Teledyne Technologies Inc. said Raytheon Co.'s shift to Williams International as the potential supplier of the engine for the Tactical Tomahawk missile won't have a material impact on its revenues or earnings for 1999 or 2000.
FINAL SAY ON SIAP: The Pentagon's Ballistic Missile Defense Organization, rather than some new group, should be responsible for systems integration of a single integrated air picture (SIAP) program, says Space and Missile Defense Command Chief Lt. Gen. John Costello. He says the Army has sent its position supporting BMDO in this role to the Pentagon's Joint Requirements Oversight Council. The individual services should bring options to the table regarding the SIAP, "but BMDO should have the final say in what goes and what does not go," Costello says.
Shorts Missile Systems of Belfast has won a follow-on U.K. Defense Ministry contract worth some $325 million for an additional batch of Starstreak high-velocity low-level air defense missiles. As the largest-ever contract for the latest Starstreak, the award, announced yesterday, follows previous development and production orders for the system which was formally accepted into U.K. service in 1997. Missiles produced under the new contract will go to the British Army.
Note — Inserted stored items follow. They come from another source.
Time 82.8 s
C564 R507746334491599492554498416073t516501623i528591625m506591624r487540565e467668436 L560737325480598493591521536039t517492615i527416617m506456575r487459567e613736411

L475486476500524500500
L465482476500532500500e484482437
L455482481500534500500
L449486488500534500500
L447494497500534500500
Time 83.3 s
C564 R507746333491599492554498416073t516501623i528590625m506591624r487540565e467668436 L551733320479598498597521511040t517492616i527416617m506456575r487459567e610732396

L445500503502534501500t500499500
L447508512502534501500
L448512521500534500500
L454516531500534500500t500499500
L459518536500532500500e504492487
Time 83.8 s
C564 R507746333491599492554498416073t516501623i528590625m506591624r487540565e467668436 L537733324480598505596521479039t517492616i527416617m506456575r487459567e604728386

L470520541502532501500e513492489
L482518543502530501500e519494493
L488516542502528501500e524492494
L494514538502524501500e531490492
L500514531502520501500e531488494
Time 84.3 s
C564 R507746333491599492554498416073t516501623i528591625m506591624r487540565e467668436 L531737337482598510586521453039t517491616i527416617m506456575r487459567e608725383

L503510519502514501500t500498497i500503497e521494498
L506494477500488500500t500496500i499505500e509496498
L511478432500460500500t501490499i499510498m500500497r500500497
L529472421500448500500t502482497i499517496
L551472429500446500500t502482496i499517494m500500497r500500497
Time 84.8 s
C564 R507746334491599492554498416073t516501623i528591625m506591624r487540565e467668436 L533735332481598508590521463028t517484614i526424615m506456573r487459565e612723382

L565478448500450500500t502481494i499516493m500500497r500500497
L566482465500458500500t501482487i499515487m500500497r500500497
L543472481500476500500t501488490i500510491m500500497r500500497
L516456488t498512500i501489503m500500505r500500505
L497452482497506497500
TRANSHAB TRAVAILS: Spacehab Inc. is in the bidding for NASA's scheme to build an inflatable Transhab for the International Station as a commercial enterprise, but it found a conventional module built by Russia's RSC Energia more amenable for its proposed "Enterprise" commercial Station module. "It's our feeling that we are a commercial company, and that Transhab represents new technology that's important but yet unproven," Shelly Harrison, Spacehab chairman, tells reporters.
Fairchild Aerospace is close to a deal in which New York investment firm Clayton, Dubilier&Rice would take a major stake in the company, according to sources in Germany. The deal could be announced as early as this week. A spokesman for Fairchild, which is headquartered in the U.S. and has facilities in Germany, said talks have been underway with a number of equity houses.